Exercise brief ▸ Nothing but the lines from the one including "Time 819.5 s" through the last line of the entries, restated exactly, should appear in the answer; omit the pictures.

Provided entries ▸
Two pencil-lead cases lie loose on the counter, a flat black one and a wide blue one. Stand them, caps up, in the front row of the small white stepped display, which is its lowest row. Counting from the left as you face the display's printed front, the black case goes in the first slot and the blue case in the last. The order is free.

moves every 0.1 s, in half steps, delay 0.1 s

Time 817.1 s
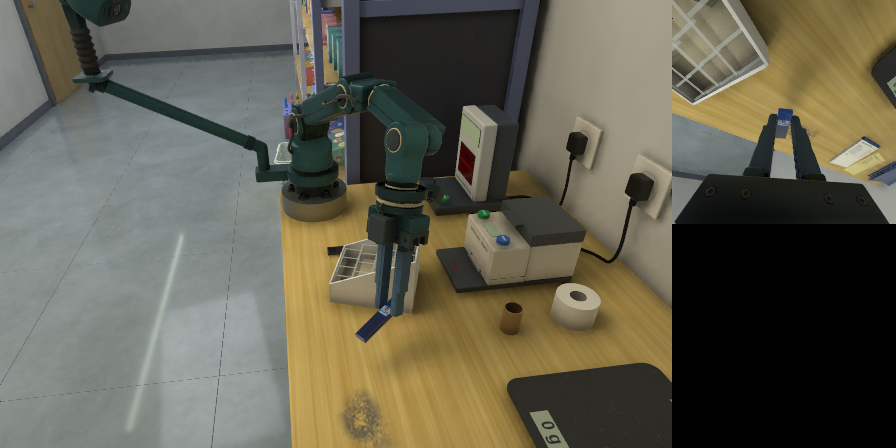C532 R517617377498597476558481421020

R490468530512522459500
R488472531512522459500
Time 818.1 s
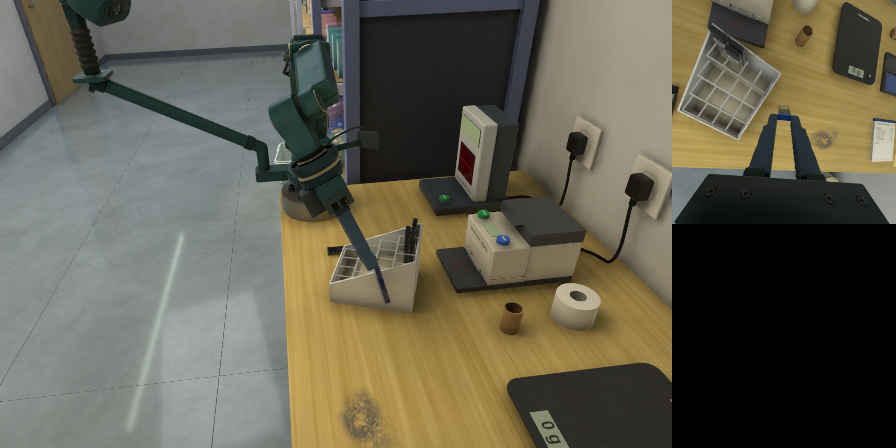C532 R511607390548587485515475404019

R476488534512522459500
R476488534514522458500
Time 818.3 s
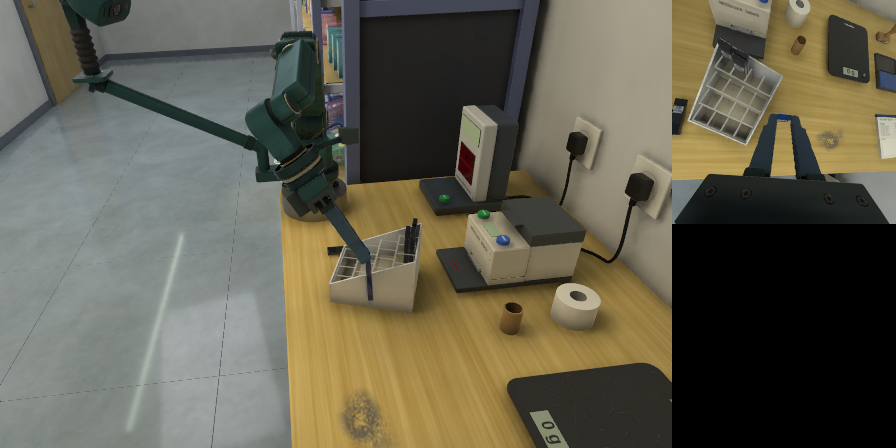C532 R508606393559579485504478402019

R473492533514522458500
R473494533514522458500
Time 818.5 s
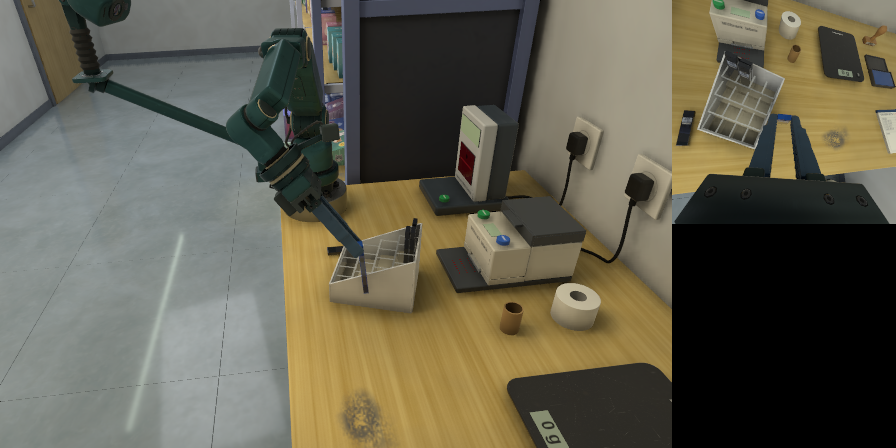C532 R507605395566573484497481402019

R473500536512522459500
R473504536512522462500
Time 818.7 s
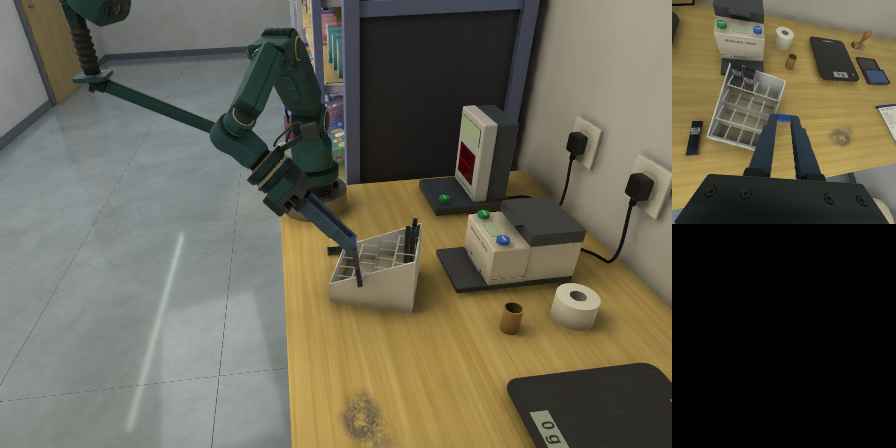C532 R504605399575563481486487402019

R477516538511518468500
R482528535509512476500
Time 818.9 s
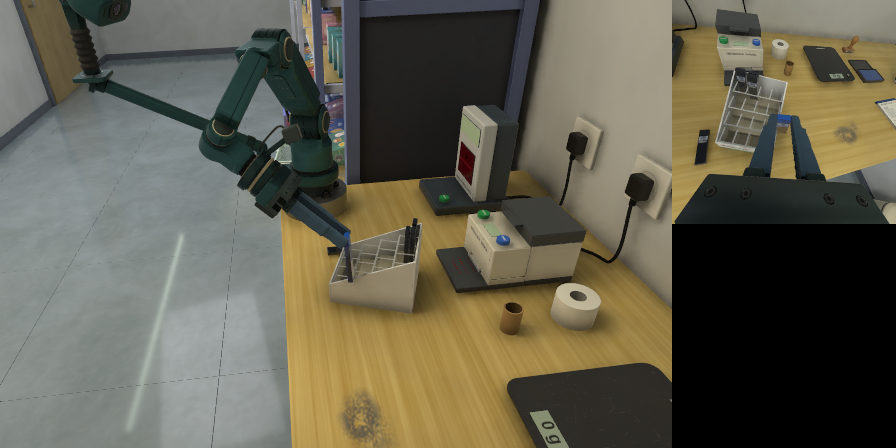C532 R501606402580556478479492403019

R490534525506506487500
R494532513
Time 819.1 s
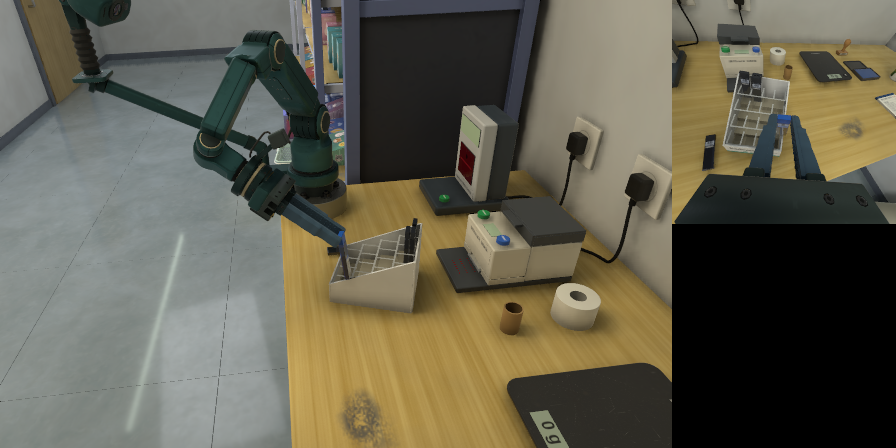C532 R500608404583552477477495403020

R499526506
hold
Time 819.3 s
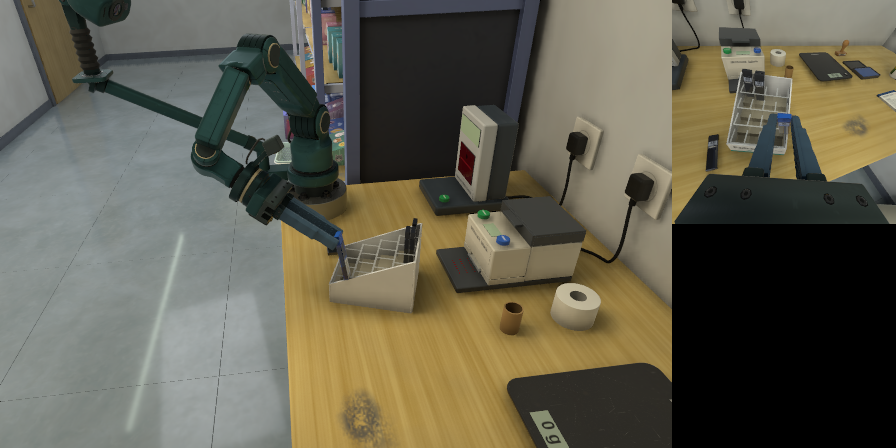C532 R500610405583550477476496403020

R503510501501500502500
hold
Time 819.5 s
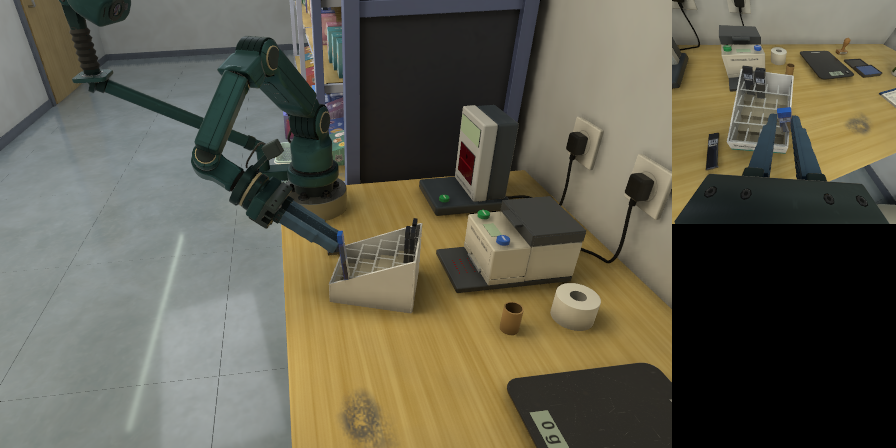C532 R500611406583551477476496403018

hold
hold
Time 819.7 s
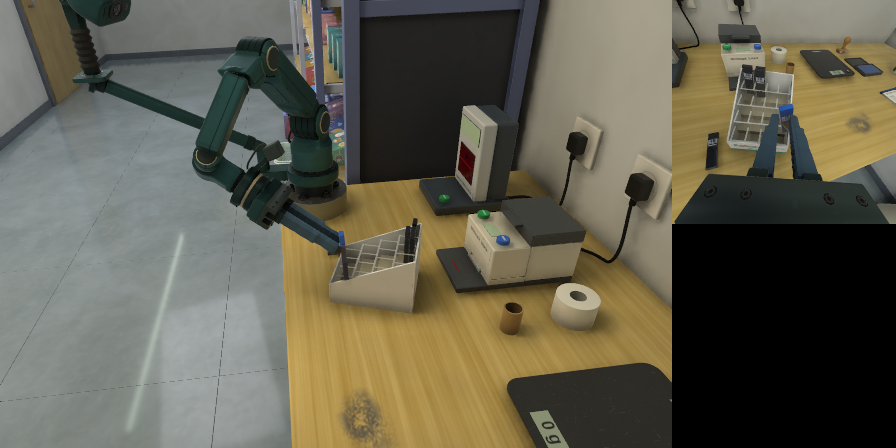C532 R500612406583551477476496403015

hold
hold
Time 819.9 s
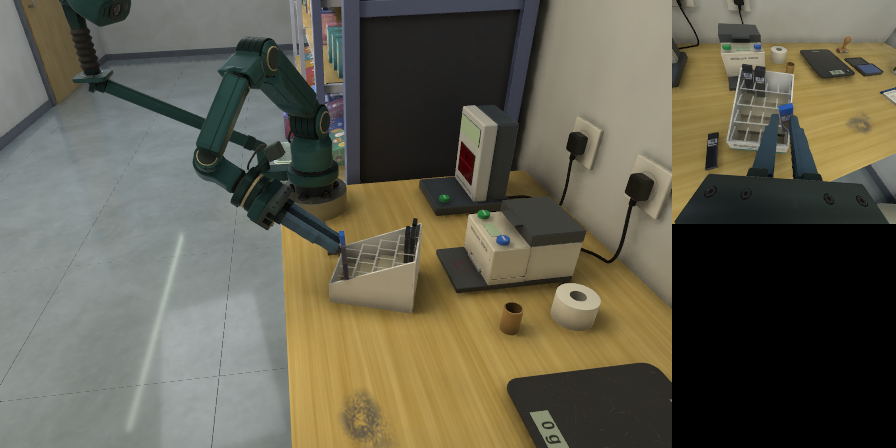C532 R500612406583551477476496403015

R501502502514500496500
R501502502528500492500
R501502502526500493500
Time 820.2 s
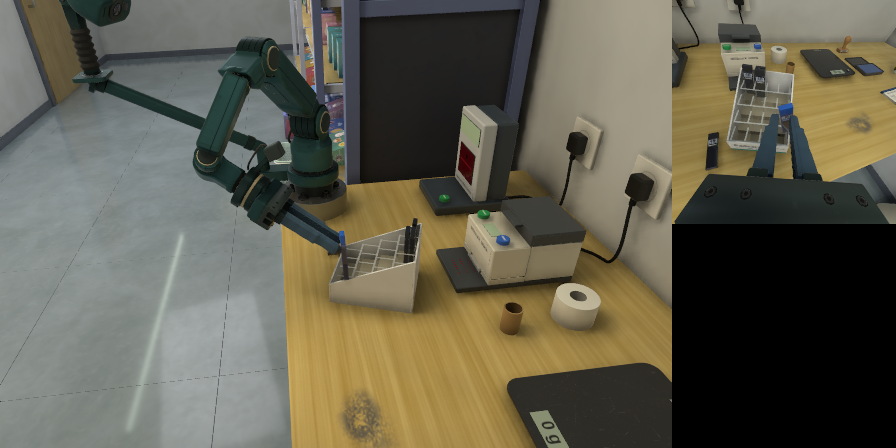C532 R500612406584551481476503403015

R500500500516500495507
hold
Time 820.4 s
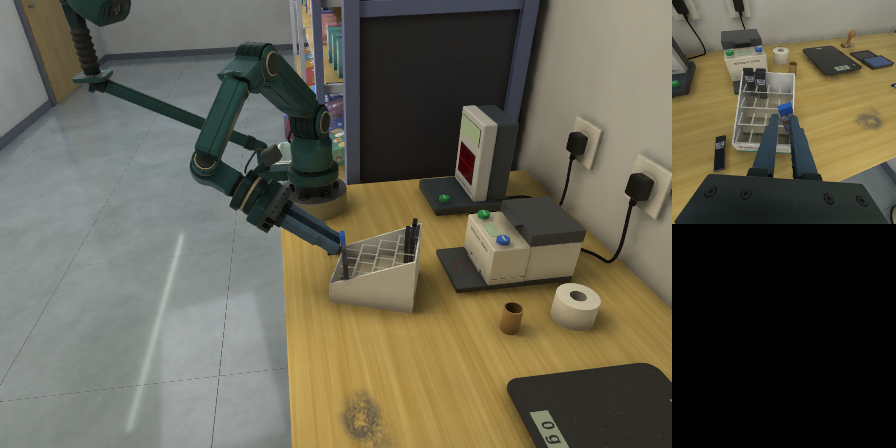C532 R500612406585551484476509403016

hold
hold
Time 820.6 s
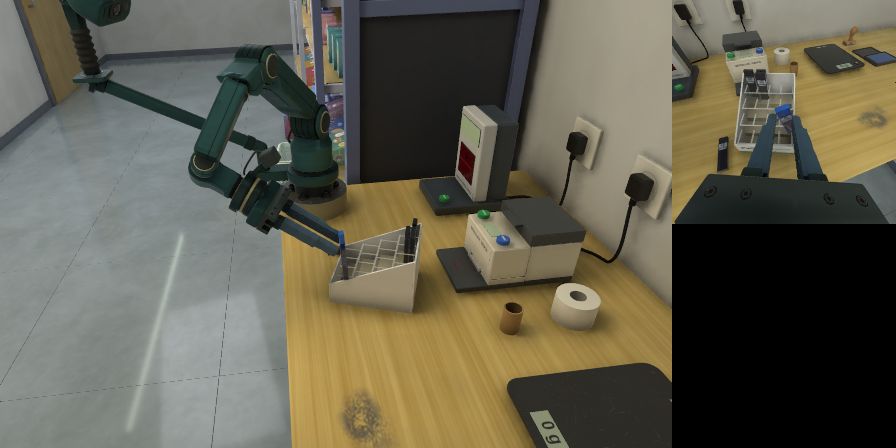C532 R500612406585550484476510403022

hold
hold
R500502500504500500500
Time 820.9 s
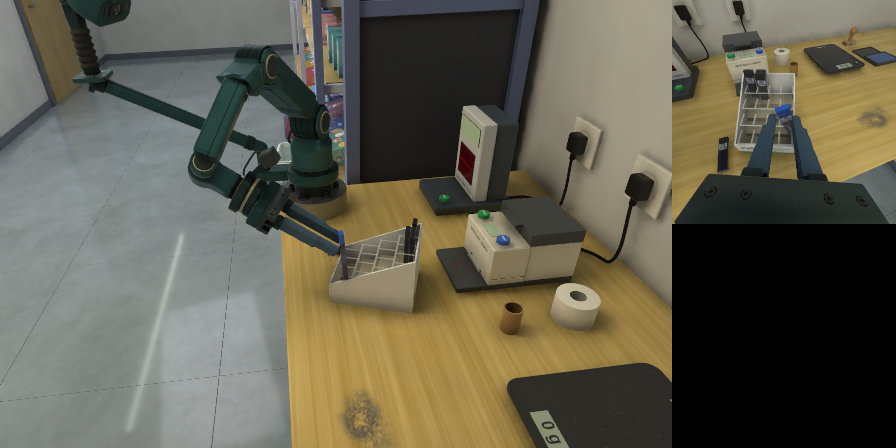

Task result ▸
Time 819.5 s
C532 R500611406583551477476496403018

hold
hold
Time 819.7 s
C532 R500612406583551477476496403015

hold
hold
Time 819.9 s
C532 R500612406583551477476496403015

R501502502514500496500
R501502502528500492500
R501502502526500493500
Time 820.2 s
C532 R500612406584551481476503403015

R500500500516500495507
hold
Time 820.4 s
C532 R500612406585551484476509403016

hold
hold
Time 820.6 s
C532 R500612406585550484476510403022

hold
hold
R500502500504500500500
Time 820.9 s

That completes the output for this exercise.